You can ssh from postgres@pgXX -> barman@barman01, and then any compromise of ALL backups for ALL of them.

ALSO, if you're doing remote recovery ("definitely the most common way") then you need ssh from barman@barman01 --> postgres@pgXX, then any compromise of ANY of the postgres servers can be relayed via the barman server to access ALL of the postgres servers:

postgres@pg01 --+--> barman@barman01 --+--> postgres@pg01
postgres@pg02 --+                      +--> postgres@pg02
...             +                      +
postgres@pg99 --+                      +--> postgres@pg99

That sounds a little worrying... but I'm new to Barman, so am I getting that right?

http://docs.pgbarman.org/release/2.4/#one-barman-many-postgresql-servers

One Barman, many PostgreSQL servers
Another relevant feature that was first introduced by Barman is support for multiple servers. Barman can store backup data coming from multiple PostgreSQL instances, even with different versions, in a centralised way.

http://docs.pgbarman.org/release/2.4/#preliminary-steps

From PostgreSQL to Barman
The SSH connection from the PostgreSQL server to the backup server is needed to correctly archive WAL files using the archive_command setting.

To successfully connect from the PostgreSQL server to the backup server, the PostgreSQL public key has to be configured into the authorized keys of the backup server for the barman user.

The public key to be authorized is stored inside the postgres user home directory in a file named .ssh/id_rsa.pub, and its content should be included in a file named .ssh/authorized_keys inside the home directory of the barman user in the backup server. If the authorized_keys file doesn’t exist, create it using 600 as permissions.

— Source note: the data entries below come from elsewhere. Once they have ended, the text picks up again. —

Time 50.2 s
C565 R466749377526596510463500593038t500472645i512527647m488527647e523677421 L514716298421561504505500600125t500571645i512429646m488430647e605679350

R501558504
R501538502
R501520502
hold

The following command should succeed without any output if the SSH key pair exchange has been completed successfully:

postgres@pg$ ssh barman@backup -C true
The value of the archive_command configuration parameter will be discussed in the “WAL archiving via archive_command section”.

From Barman to PostgreSQL
The SSH connection between the backup server and the PostgreSQL server is used for the traditional backup over rsync. Just as with the connection from the PostgreSQL server to the backup server, we should authorize the public key of the backup server in the PostgreSQL server for the postgres user.

The content of the file .ssh/id_rsa.pub in the barman server should be put in the file named .ssh/authorized_keys in the PostgreSQL server. The permissions of that file should be 600.

The following command should succeed without any output if the key pair exchange has been completed successfully.